I didn't realise that I lived in the third world, but when you think about it, the aide to the Pope might have a point when he suggests that we are a backward, hopelessly lost nation.
If you take away all of the distractions, the world class healthcare, the televisions, public transport, developed service industry, public transport, breweries, bakeries, jammeries, tea and coffee emporiums, theatres, cinemas, police force, democracy, fantastic universities producing the worlds leading figures in many fields, and computer games, and you are left with the distinct picutre of a society in utter ruins.
Perhaps he is a columnist for the Express.
He has said that he feels this way because of the grip of aggressive atheism. I believe what he is referring to are the recent comments by Stephen Hawking and the last few years of stuff that has come from the mouth of Richard Dawkings. Of course, the militant atheism largely boils down to public speaking and publication.

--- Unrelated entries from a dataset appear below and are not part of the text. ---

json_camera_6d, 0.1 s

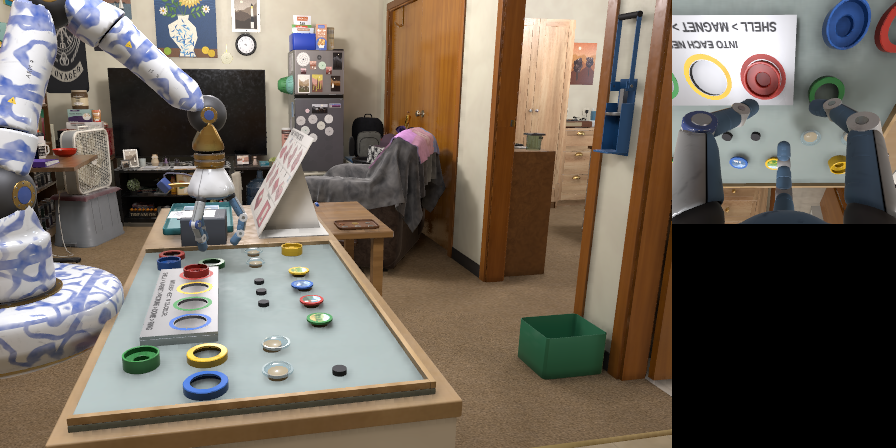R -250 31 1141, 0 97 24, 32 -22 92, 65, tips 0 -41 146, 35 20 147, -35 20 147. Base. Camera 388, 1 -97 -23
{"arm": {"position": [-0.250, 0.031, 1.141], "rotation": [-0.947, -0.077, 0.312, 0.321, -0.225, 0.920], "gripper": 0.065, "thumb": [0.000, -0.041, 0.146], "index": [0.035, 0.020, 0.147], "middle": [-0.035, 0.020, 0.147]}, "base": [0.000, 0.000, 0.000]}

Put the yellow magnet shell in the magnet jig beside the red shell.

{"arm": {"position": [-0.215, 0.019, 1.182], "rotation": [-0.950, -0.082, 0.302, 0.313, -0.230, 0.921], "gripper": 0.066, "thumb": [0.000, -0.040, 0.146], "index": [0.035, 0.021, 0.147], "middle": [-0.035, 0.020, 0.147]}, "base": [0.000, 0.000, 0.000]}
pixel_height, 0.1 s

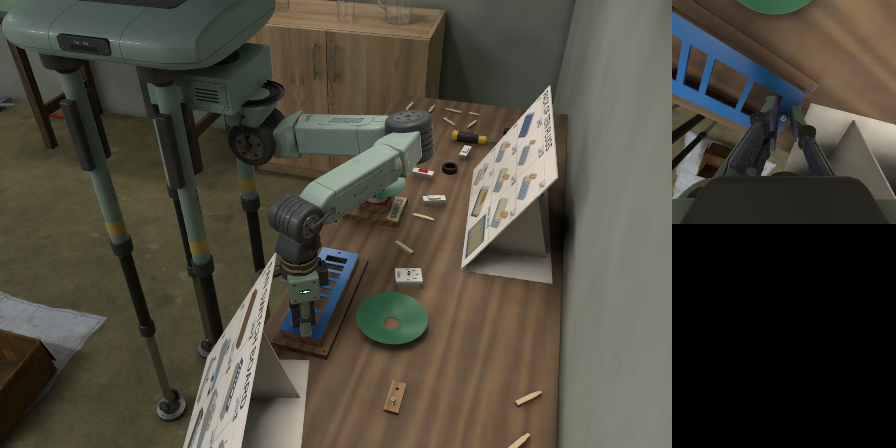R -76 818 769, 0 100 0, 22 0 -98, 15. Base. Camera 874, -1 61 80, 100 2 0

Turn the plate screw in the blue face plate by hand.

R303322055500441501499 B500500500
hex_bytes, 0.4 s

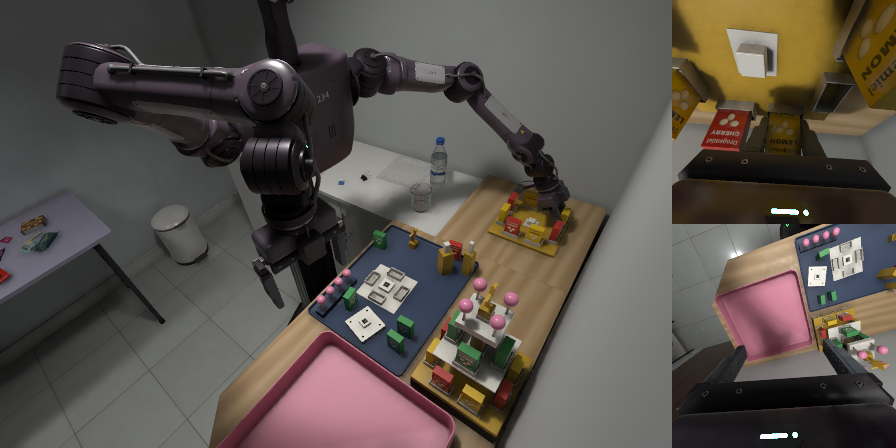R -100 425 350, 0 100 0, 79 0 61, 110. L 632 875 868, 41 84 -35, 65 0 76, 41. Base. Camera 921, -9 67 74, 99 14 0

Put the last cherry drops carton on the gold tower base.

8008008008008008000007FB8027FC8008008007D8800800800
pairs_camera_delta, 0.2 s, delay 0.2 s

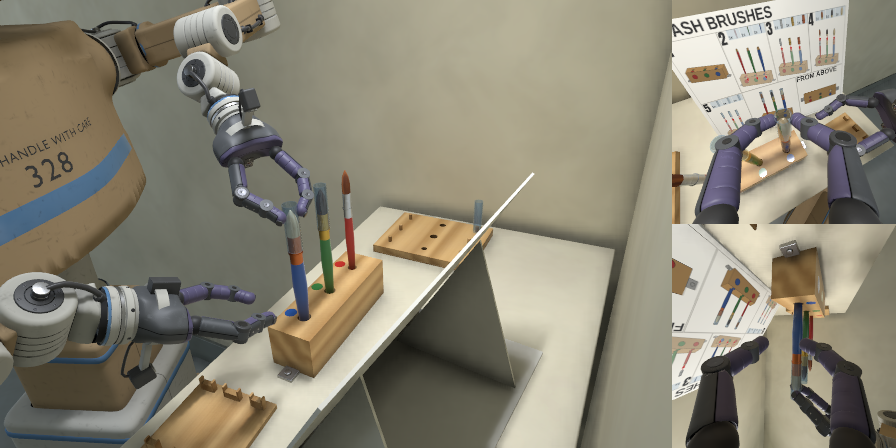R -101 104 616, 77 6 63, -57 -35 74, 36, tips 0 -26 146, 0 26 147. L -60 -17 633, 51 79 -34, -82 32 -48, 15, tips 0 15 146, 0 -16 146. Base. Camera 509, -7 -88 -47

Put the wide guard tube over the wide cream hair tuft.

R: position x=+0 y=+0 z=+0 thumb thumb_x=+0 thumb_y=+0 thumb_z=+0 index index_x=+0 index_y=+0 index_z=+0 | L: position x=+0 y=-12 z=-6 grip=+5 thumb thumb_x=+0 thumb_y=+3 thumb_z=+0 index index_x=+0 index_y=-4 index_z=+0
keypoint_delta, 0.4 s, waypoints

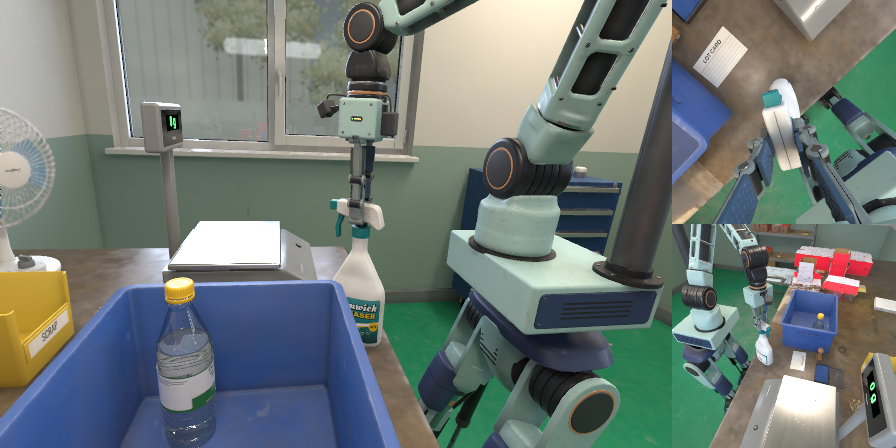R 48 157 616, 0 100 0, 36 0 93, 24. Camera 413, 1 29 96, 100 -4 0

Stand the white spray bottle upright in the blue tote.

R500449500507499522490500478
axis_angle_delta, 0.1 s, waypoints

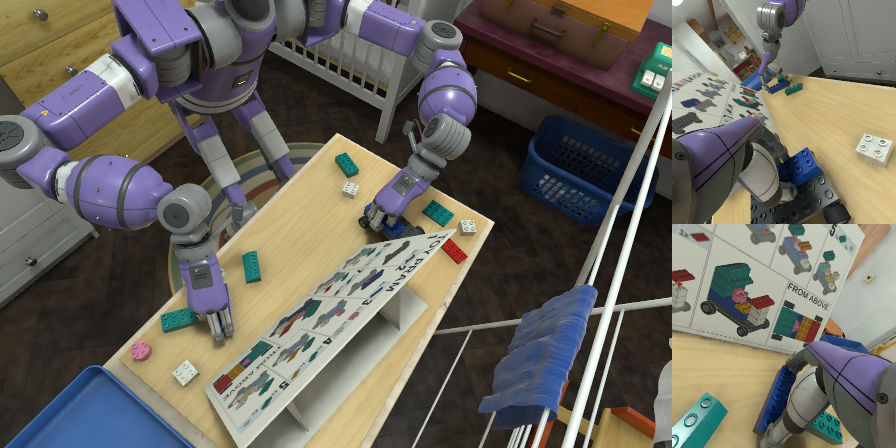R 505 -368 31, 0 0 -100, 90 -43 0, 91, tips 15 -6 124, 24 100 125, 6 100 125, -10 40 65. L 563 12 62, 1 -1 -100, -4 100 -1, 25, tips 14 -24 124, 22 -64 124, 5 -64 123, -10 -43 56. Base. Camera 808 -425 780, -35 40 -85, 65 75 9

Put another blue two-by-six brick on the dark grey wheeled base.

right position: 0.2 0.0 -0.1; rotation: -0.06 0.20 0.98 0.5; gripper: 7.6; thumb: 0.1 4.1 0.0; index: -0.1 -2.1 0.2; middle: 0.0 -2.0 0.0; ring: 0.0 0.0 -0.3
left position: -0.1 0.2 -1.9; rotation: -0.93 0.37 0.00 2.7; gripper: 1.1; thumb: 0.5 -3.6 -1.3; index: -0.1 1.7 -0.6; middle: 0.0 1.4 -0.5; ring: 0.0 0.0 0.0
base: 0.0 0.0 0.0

Militant religion on the other hand has a far more peaceful track record.
Implication is fun.
Really, what annoys me about this statement is not merely how laughable it is for a man whose attitude to the AIDS crisis is to actively appeal to centuries old superstition and the 'cures' that wisdom has bought us, but how it actively paints a secular society as a wasteland of misery and suffering.
I imagine that the Pope's aide was quite worried. It must be daunting for a man living in the lap of luxury in a city and society where people believe you to be the living conduit of the almighty, to find himself in a country where he is regarded as a man in a dress. More than being a man in a dress, he is a man in a dress who looks with disdain at other men who decide to wear a dress (albeit of a different sought) while belonging to a religion that defends and legally protects his colleagues when they abuse children. He is afraid of appearing to be what he is, a laughable contradiction wearing a dress.
Those in the vatican have said that this particular individual has pulled out of the brcasue of a touch of gout, and that he does not really believe that the UK is in the grip of secular atheism. This hardly seems to be a satisfactroy answer. Our secular society has bought us much in the way of freedom and amenities, it is the product of the enlightenment, of philosophies that attempted to push the knowledge of man beyond a dependence on the wisdom of a deity that shows no particular interest in us.
That society has given us everything that we have, and I feel greatly in debt to it. It has come into attack of late, we are dubbed to promiscuous, too lax in our morals and too free. New technologies, specifically designed to increase our food productivity, are attacked as immoral and unnatural for a potential evil they may never cause.
And no, science should not be permitted to plough unabated by morals and ethics, and all should be constrained by the will of society and her laws. But those laws should be just, free from superstition, and reasonably argued. By in large, by the way, we get things right. And if you dont think so, you are allowed to question those in power by means of protest. Laws can be changed, altered to fit the society it lives in and its needs, not the other way around.
If that makes us barbarous, then pour me a pint of mead, fetch me my best wench and sharpen my finest monk hacking axe. I feel a raid coming on.